NZ food prices fall again as rent inflation hits 14‑year low

Soft prices strengthen case for longer rate pause

NZ food prices fall again as rent inflation hits 14‑year low

New Zealand’s latest selected price data suggests inflation is still easing, even as some categories remain stronger than expected.

Westpac senior economist Satish Ranchhod (pictured left) says November’s consumer price update was “a bit firmer than we expected”, largely due to volatile travel costs. He notes this “means the risks to our forecast for a 0.3% quarterly rise in the overall CPI (out 23 January) are tilted to the upside.”

Westpac’s 0.3% pick is already above the Reserve Bank’s (RBNZ) November Monetary Policy Statement forecast for a 0.2% rise. The bank expects both tradables and non‑tradables inflation to be a little hotter than the RBNZ anticipated in the December quarter, with tradables doing most of the lifting.

Even so, Ranchhod, in a new Westpac analysis, says their projections are “consistent with a gradual easing in inflation over the coming year from its current level of 3% in the year to September.” By mid‑2026, Westpac expects inflation to be comfortably within the RBNZ’s 1%–3% target band, helped by continued softness in housing‑related costs.

On the detail, domestic airfares rose 6.5% in November, close to forecast, while international airfares rose 0.4%, stronger than expected. Holiday accommodation costs also increased by more than anticipated. 

Rents, the largest single CPI component, were up just 0.1% over the month – another very weak result. Household energy prices were near expectations, with electricity up 0.8%, while alcohol prices were mixed, with beer up 0.6% and other items lower.

Food prices fall again, signalling relief for households

Food prices fell 0.4% in November, mainly due to the usual seasonal drop in vegetable prices. This pulled annual food inflation down to 4.4%, from 4.7% in October, and marked the third consecutive monthly fall – the first time that has happened since December 2023.

The latest Selected Price Index release covers around 47% of the CPI basket, making it a useful early indicator for the December quarter CPI figures due on 23 January. The monthly decline was driven by a 4.5% drop in fruit and vegetable prices, with tomatoes, strawberries, cucumbers and lettuce among the main contributors.

Despite the monthly fall, annual food inflation of 4.4% remains underpinned by higher grocery and meat prices. Grocery food prices were up 4.6% over the year, while meat, poultry and fish prices rose 7.7%. Across the 12 months to November, the average price for milk was $4.91 per 2 litres, up 15.8% annually; porterhouse/sirloin beef steak averaged $45.39 per kg, up 26.7%; and a 600g white loaf averaged $2.13, up 53.2%. The milk and bread prices reflect the cheapest available options.

“Bread is a staple food for many households,” Stats NZ prices and deflators spokesperson Nicola Growden (pictured right) said in a media release. “It now costs 74 cents more for a loaf of white bread than this time last year.”

Rents hit lowest annual rise in over a decade

Rent prices have recorded their lowest annual increase since at least 2010, rising just 1.4% in the 12 months to November, down from 1.6% in October. 

This aligns with Westpac’s observation of very subdued monthly rent growth and reflects a backdrop of rising housing supply and low population growth.

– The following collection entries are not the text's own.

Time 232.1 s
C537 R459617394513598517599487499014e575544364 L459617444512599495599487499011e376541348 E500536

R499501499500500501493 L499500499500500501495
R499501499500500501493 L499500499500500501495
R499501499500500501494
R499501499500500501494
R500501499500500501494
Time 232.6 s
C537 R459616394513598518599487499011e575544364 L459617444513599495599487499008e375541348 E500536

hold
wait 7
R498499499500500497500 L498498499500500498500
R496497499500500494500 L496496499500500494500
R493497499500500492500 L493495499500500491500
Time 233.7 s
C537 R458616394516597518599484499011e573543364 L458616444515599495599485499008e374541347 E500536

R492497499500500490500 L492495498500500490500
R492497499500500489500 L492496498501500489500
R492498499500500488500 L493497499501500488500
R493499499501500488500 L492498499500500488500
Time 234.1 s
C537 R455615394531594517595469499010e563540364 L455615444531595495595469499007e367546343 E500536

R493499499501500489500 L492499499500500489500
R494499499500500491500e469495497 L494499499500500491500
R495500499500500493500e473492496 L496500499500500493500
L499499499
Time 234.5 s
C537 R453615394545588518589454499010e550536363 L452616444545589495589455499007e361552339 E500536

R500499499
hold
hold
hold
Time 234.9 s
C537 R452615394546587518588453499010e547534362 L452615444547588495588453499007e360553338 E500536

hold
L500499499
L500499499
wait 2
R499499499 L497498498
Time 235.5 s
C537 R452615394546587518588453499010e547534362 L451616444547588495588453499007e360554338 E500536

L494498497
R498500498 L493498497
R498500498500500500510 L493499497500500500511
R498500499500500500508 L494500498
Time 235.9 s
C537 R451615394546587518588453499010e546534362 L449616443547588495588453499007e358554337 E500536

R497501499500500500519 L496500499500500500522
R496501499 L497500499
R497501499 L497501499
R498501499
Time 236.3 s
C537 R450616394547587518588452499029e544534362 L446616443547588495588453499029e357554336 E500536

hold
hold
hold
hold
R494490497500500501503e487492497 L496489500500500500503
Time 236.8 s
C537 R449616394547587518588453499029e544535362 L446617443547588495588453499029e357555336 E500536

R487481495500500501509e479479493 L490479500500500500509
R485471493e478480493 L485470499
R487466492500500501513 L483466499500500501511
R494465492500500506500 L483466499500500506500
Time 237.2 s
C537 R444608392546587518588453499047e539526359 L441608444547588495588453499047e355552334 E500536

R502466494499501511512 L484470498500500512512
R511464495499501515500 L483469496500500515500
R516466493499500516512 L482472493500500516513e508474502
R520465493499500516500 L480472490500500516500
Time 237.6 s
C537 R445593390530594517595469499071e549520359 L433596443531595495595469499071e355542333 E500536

Westpac expects rent inflation to remain subdued over summer, a period when rent increases would typically be larger.

Because food and rents together make up well over a quarter of the CPI basket, the combination of three straight monthly food price drops and the weakest rent inflation in over a decade bodes well for the December quarter inflation reading.

Implications for RBNZ and the OCR

Annual CPI inflation was 3% in the September 2025 quarter, right at the top of the RBNZ’s 1%–3% target range. RBNZ’s November MPS projected that inflation would ease to 2.7% in the December quarter, interest.co.nz reported.

Such an outcome would be important in allowing RBNZ to keep the official cash rate unchanged at 2.25% at its first 2026 review on 18 February. 

Governor Anna Breman, in her first major monetary policy communication this week, said “if economic conditions evolve as expected the OCR is likely to remain at its current level of 2.25% for some time”.

Recent RBNZ communications have signalled that the central bank sees itself as having finished cutting the OCR, at a time when markets had expected more easing. That helped push wholesale, mortgage, and deposit rates higher.

If the December‑quarter CPI confirms that inflation is easing as forecast – supported by falling food prices and historically low rent inflation – it would give RBNZ greater flexibility to signal in February that the door to further cuts remains open, should conditions warrant it. 

For now, the latest selected price data suggests inflation is gradually cooperating with the central bank’s plans, even as volatility in travel costs keeps some upward pressure in the near term.